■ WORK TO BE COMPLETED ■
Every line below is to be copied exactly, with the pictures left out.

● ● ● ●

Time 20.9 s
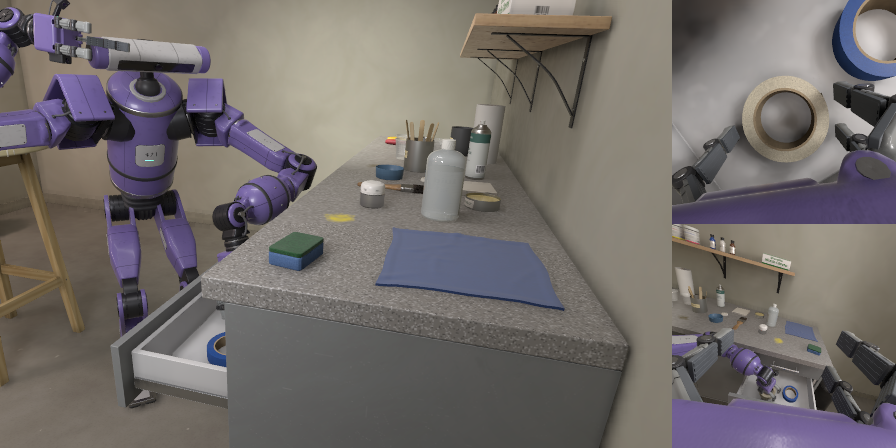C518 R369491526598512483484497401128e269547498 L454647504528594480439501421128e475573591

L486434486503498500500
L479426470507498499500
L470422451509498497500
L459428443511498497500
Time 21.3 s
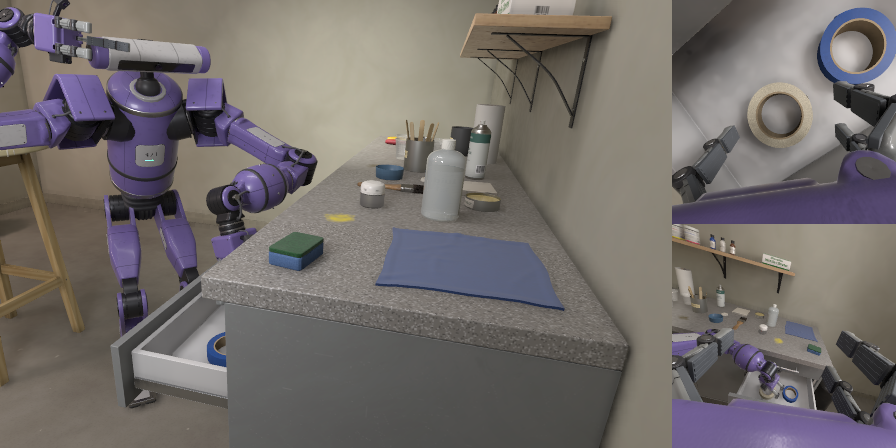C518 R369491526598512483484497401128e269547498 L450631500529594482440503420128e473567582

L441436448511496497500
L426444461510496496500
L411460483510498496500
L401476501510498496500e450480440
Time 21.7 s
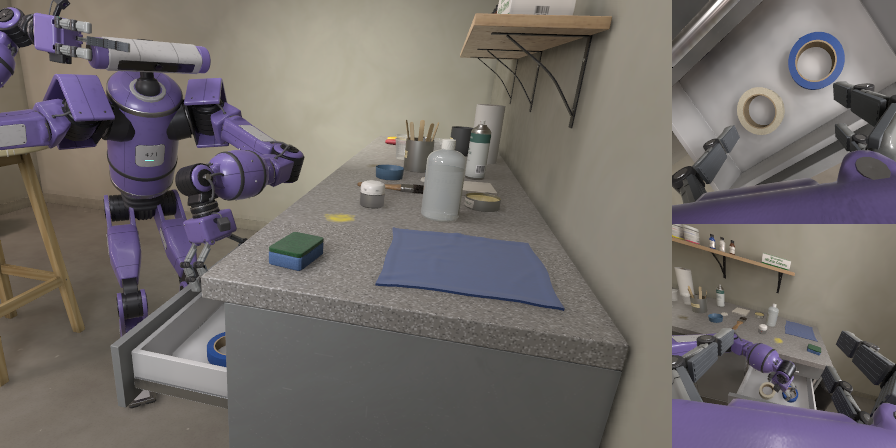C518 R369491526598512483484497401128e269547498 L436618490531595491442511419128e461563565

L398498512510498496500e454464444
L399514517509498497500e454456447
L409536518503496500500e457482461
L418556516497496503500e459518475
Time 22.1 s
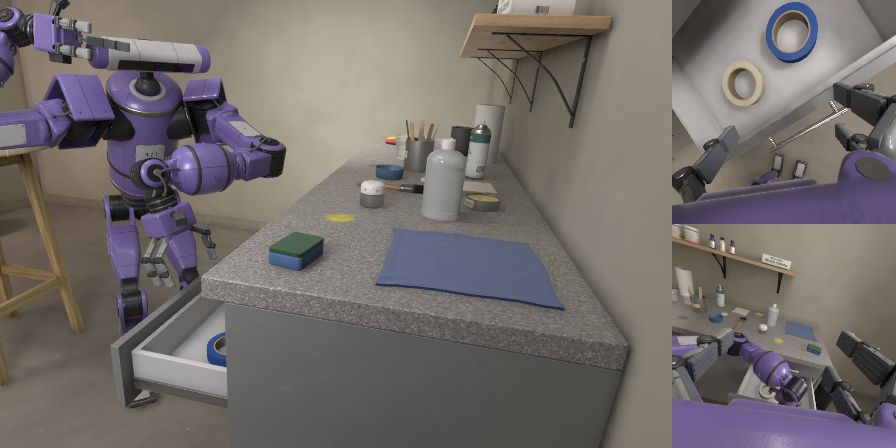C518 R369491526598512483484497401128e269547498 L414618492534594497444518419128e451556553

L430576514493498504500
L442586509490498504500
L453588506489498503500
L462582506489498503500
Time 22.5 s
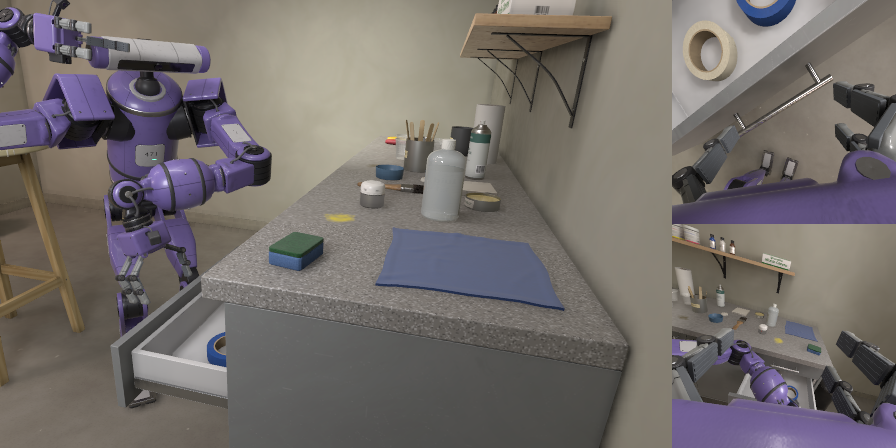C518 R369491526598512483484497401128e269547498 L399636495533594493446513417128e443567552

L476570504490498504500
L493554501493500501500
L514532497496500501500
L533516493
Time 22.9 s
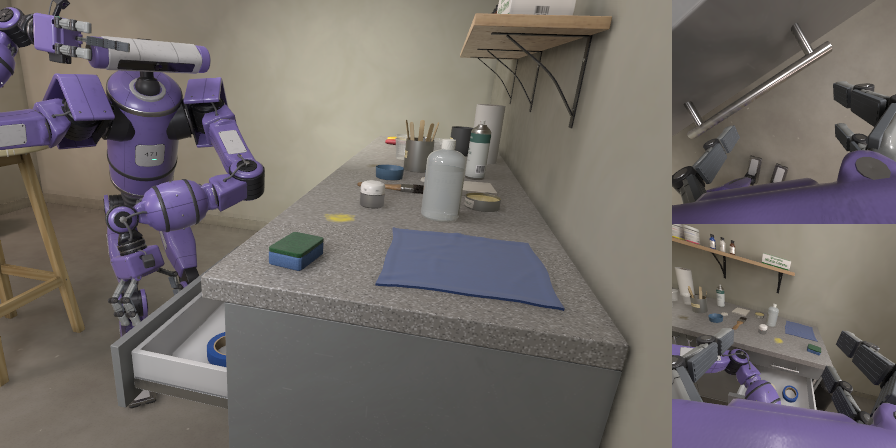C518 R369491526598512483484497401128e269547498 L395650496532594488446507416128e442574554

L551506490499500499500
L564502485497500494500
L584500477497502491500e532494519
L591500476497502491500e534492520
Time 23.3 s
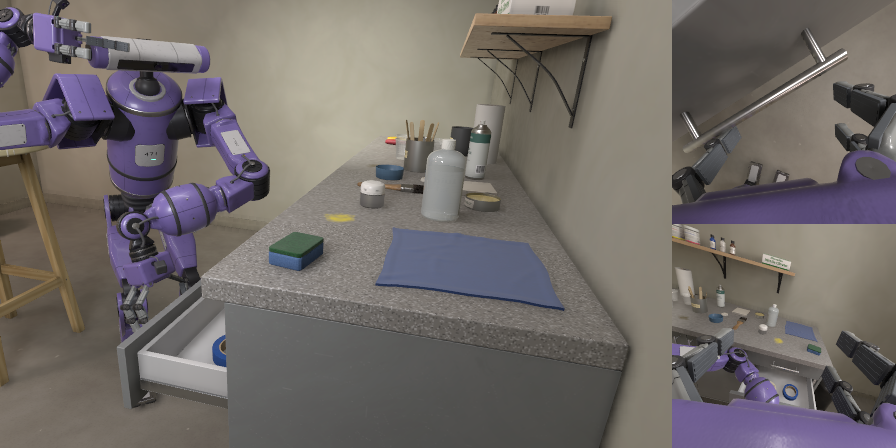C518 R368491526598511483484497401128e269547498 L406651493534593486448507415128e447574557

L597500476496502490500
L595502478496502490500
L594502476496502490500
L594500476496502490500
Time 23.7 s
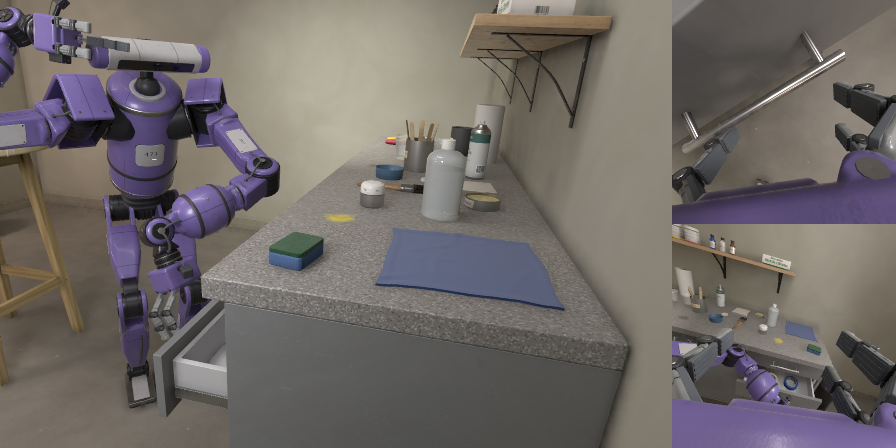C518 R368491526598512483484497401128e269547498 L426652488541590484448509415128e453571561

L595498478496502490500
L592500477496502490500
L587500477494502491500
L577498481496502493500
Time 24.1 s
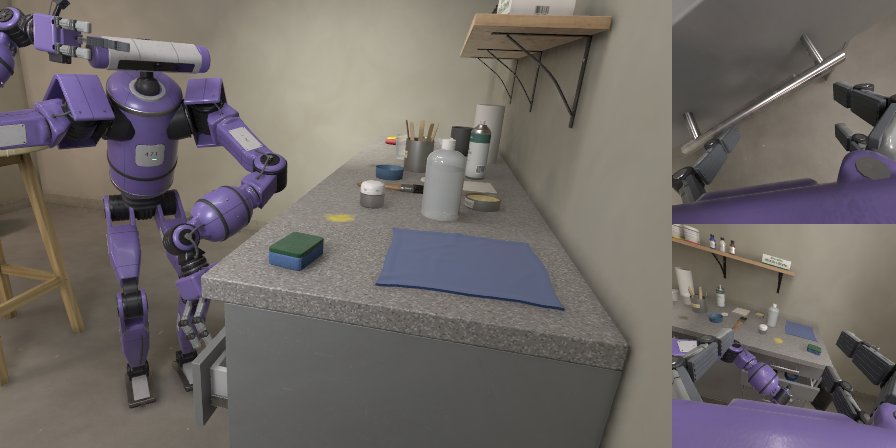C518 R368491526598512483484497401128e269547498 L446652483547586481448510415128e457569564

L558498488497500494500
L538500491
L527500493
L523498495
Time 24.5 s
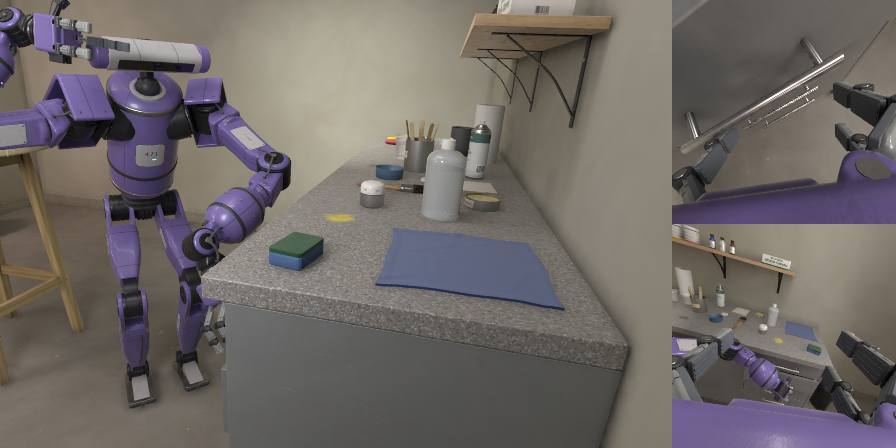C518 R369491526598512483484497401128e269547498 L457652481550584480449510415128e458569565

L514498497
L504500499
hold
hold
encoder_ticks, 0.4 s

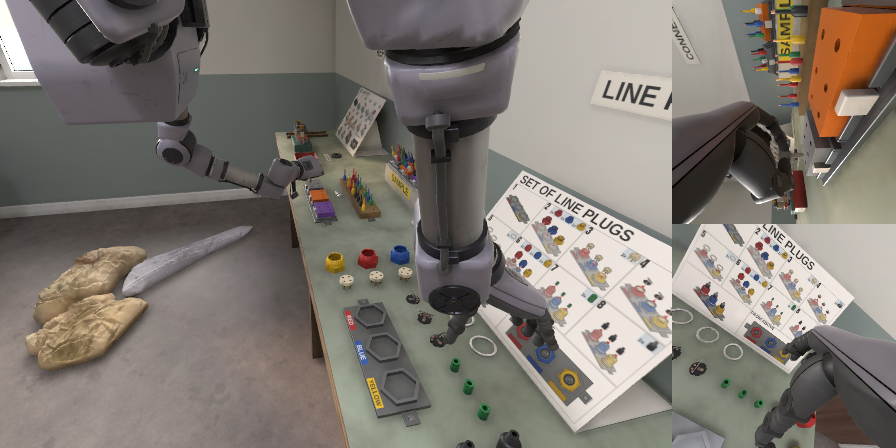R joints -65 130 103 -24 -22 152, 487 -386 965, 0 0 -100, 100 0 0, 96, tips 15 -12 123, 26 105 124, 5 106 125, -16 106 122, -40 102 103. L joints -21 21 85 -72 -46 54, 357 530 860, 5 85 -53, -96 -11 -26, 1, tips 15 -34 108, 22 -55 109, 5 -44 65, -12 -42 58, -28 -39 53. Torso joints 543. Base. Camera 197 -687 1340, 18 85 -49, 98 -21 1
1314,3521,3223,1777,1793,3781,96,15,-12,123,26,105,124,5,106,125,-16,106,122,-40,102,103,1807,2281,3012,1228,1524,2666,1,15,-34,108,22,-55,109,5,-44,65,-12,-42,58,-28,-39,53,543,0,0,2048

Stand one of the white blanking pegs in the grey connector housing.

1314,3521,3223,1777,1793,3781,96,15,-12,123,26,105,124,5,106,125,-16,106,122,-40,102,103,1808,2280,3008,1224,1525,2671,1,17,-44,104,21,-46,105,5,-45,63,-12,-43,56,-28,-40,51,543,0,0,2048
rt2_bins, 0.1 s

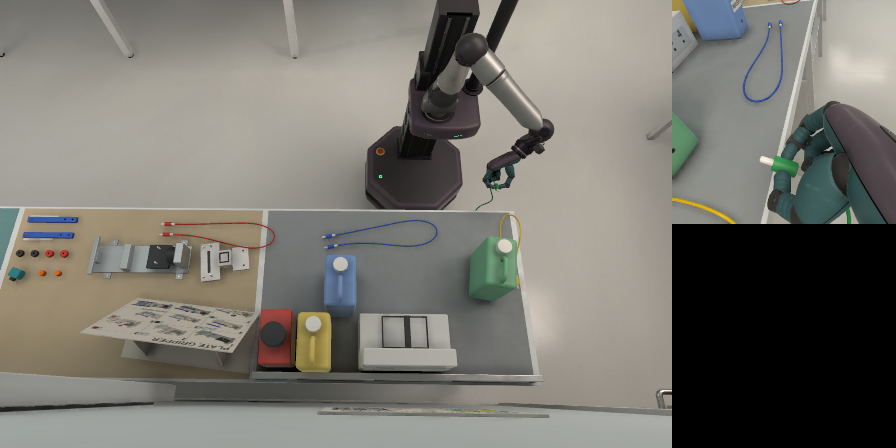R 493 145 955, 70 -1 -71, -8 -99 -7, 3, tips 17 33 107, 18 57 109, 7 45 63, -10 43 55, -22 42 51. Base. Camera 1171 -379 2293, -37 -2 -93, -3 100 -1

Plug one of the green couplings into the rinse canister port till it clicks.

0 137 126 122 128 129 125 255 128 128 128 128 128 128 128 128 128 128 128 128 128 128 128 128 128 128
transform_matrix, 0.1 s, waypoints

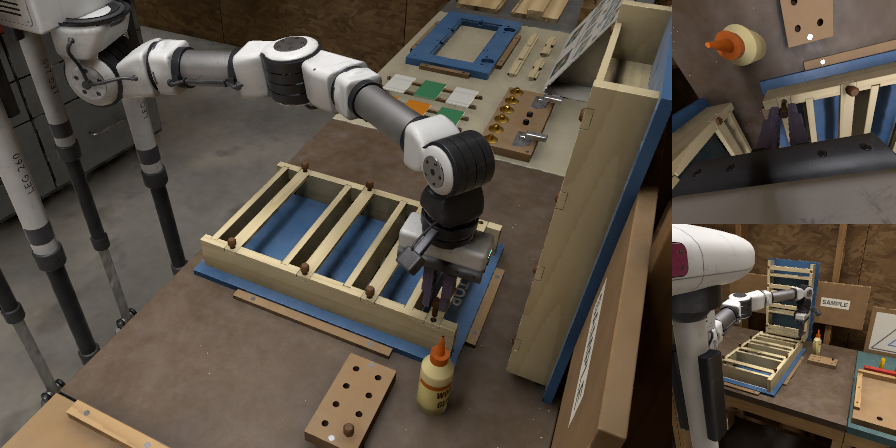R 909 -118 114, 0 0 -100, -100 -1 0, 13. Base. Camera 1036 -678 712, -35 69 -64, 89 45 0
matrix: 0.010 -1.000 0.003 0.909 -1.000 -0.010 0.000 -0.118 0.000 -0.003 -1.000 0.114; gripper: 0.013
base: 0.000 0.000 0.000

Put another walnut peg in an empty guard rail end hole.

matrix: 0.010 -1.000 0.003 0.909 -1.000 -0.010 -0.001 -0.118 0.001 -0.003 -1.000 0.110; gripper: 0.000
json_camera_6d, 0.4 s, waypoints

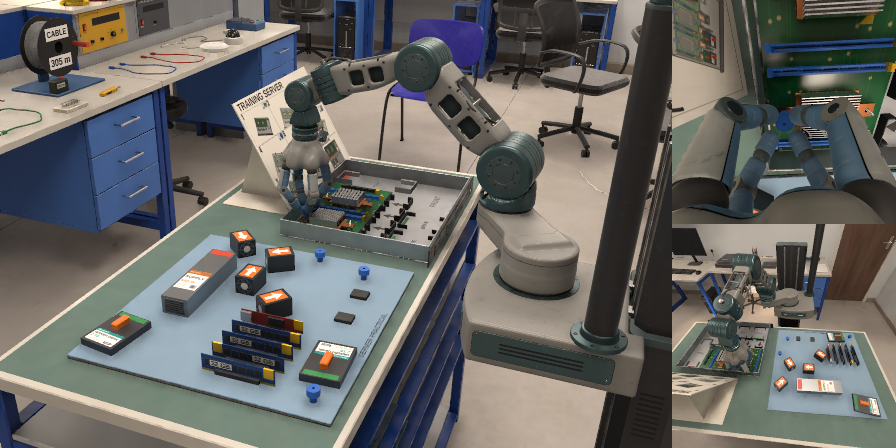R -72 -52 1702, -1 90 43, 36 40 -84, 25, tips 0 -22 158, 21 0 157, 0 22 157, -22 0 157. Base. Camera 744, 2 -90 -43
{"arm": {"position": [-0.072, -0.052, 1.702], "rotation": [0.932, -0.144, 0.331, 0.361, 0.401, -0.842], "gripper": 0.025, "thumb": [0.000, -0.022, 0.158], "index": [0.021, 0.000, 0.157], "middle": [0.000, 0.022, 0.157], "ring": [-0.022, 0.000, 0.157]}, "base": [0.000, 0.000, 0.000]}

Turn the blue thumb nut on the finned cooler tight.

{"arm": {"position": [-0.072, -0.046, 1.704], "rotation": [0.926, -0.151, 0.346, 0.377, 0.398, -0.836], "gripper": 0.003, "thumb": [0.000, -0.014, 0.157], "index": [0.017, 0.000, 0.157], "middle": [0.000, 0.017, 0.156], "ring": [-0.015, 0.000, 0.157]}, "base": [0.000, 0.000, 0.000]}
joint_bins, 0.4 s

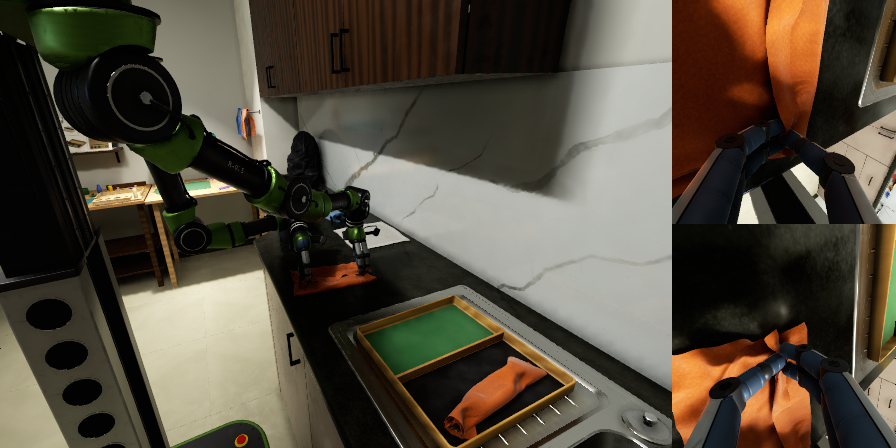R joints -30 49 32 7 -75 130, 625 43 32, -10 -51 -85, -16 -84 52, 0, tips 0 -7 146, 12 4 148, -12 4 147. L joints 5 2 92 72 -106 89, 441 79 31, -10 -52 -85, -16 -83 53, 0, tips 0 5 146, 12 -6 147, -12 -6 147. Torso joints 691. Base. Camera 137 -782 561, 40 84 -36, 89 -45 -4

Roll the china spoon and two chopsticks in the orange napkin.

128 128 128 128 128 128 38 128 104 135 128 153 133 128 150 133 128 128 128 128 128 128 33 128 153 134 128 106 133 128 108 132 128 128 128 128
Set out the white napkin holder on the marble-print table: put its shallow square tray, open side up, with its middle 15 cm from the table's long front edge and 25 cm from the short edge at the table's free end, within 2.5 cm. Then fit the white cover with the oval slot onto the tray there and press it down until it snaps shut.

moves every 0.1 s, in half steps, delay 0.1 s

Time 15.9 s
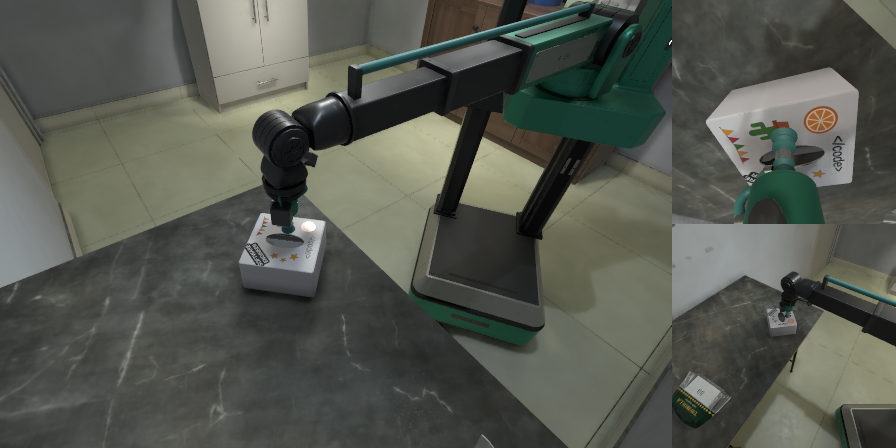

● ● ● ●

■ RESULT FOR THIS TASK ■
Time 20.9 s
C518 R369491526598512483484497401128e269547498 L454647504528594480439501421128e475573591

L486434486503498500500
L479426470507498499500
L470422451509498497500
L459428443511498497500
Time 21.3 s
C518 R369491526598512483484497401128e269547498 L450631500529594482440503420128e473567582

L441436448511496497500
L426444461510496496500
L411460483510498496500
L401476501510498496500e450480440
Time 21.7 s
C518 R369491526598512483484497401128e269547498 L436618490531595491442511419128e461563565

L398498512510498496500e454464444
L399514517509498497500e454456447
L409536518503496500500e457482461
L418556516497496503500e459518475
Time 22.1 s
C518 R369491526598512483484497401128e269547498 L414618492534594497444518419128e451556553

L430576514493498504500
L442586509490498504500
L453588506489498503500
L462582506489498503500
Time 22.5 s
C518 R369491526598512483484497401128e269547498 L399636495533594493446513417128e443567552

L476570504490498504500
L493554501493500501500
L514532497496500501500
L533516493
Time 22.9 s
C518 R369491526598512483484497401128e269547498 L395650496532594488446507416128e442574554

L551506490499500499500
L564502485497500494500
L584500477497502491500e532494519
L591500476497502491500e534492520
Time 23.3 s
C518 R368491526598511483484497401128e269547498 L406651493534593486448507415128e447574557

L597500476496502490500
L595502478496502490500
L594502476496502490500
L594500476496502490500
Time 23.7 s
C518 R368491526598512483484497401128e269547498 L426652488541590484448509415128e453571561

L595498478496502490500
L592500477496502490500
L587500477494502491500
L577498481496502493500
Time 24.1 s
C518 R368491526598512483484497401128e269547498 L446652483547586481448510415128e457569564

L558498488497500494500
L538500491
L527500493
L523498495
Time 24.5 s
C518 R369491526598512483484497401128e269547498 L457652481550584480449510415128e458569565

L514498497
L504500499
hold
hold
encoder_ticks, 0.4 s

R joints -65 130 103 -24 -22 152, 487 -386 965, 0 0 -100, 100 0 0, 96, tips 15 -12 123, 26 105 124, 5 106 125, -16 106 122, -40 102 103. L joints -21 21 85 -72 -46 54, 357 530 860, 5 85 -53, -96 -11 -26, 1, tips 15 -34 108, 22 -55 109, 5 -44 65, -12 -42 58, -28 -39 53. Torso joints 543. Base. Camera 197 -687 1340, 18 85 -49, 98 -21 1
1314,3521,3223,1777,1793,3781,96,15,-12,123,26,105,124,5,106,125,-16,106,122,-40,102,103,1807,2281,3012,1228,1524,2666,1,15,-34,108,22,-55,109,5,-44,65,-12,-42,58,-28,-39,53,543,0,0,2048

Stand one of the white blanking pegs in the grey connector housing.

1314,3521,3223,1777,1793,3781,96,15,-12,123,26,105,124,5,106,125,-16,106,122,-40,102,103,1808,2280,3008,1224,1525,2671,1,17,-44,104,21,-46,105,5,-45,63,-12,-43,56,-28,-40,51,543,0,0,2048
rt2_bins, 0.1 s

R 493 145 955, 70 -1 -71, -8 -99 -7, 3, tips 17 33 107, 18 57 109, 7 45 63, -10 43 55, -22 42 51. Base. Camera 1171 -379 2293, -37 -2 -93, -3 100 -1

Plug one of the green couplings into the rinse canister port till it clicks.

0 137 126 122 128 129 125 255 128 128 128 128 128 128 128 128 128 128 128 128 128 128 128 128 128 128
transform_matrix, 0.1 s, waypoints

R 909 -118 114, 0 0 -100, -100 -1 0, 13. Base. Camera 1036 -678 712, -35 69 -64, 89 45 0
matrix: 0.010 -1.000 0.003 0.909 -1.000 -0.010 0.000 -0.118 0.000 -0.003 -1.000 0.114; gripper: 0.013
base: 0.000 0.000 0.000

Put another walnut peg in an empty guard rail end hole.

matrix: 0.010 -1.000 0.003 0.909 -1.000 -0.010 -0.001 -0.118 0.001 -0.003 -1.000 0.110; gripper: 0.000
json_camera_6d, 0.4 s, waypoints

R -72 -52 1702, -1 90 43, 36 40 -84, 25, tips 0 -22 158, 21 0 157, 0 22 157, -22 0 157. Base. Camera 744, 2 -90 -43
{"arm": {"position": [-0.072, -0.052, 1.702], "rotation": [0.932, -0.144, 0.331, 0.361, 0.401, -0.842], "gripper": 0.025, "thumb": [0.000, -0.022, 0.158], "index": [0.021, 0.000, 0.157], "middle": [0.000, 0.022, 0.157], "ring": [-0.022, 0.000, 0.157]}, "base": [0.000, 0.000, 0.000]}

Turn the blue thumb nut on the finned cooler tight.

{"arm": {"position": [-0.072, -0.046, 1.704], "rotation": [0.926, -0.151, 0.346, 0.377, 0.398, -0.836], "gripper": 0.003, "thumb": [0.000, -0.014, 0.157], "index": [0.017, 0.000, 0.157], "middle": [0.000, 0.017, 0.156], "ring": [-0.015, 0.000, 0.157]}, "base": [0.000, 0.000, 0.000]}
joint_bins, 0.4 s

R joints -30 49 32 7 -75 130, 625 43 32, -10 -51 -85, -16 -84 52, 0, tips 0 -7 146, 12 4 148, -12 4 147. L joints 5 2 92 72 -106 89, 441 79 31, -10 -52 -85, -16 -83 53, 0, tips 0 5 146, 12 -6 147, -12 -6 147. Torso joints 691. Base. Camera 137 -782 561, 40 84 -36, 89 -45 -4

Roll the china spoon and two chopsticks in the orange napkin.

128 128 128 128 128 128 38 128 104 135 128 153 133 128 150 133 128 128 128 128 128 128 33 128 153 134 128 106 133 128 108 132 128 128 128 128
Set out the white napkin holder on the marble-print table: put its shallow square tray, open side up, with its middle 15 cm from the table's long front edge and 25 cm from the short edge at the table's free end, within 2.5 cm. Then fit the white cover with the oval slot onto the tray there and press it down until it snaps shut.

moves every 0.1 s, in half steps, delay 0.1 s

Time 15.9 s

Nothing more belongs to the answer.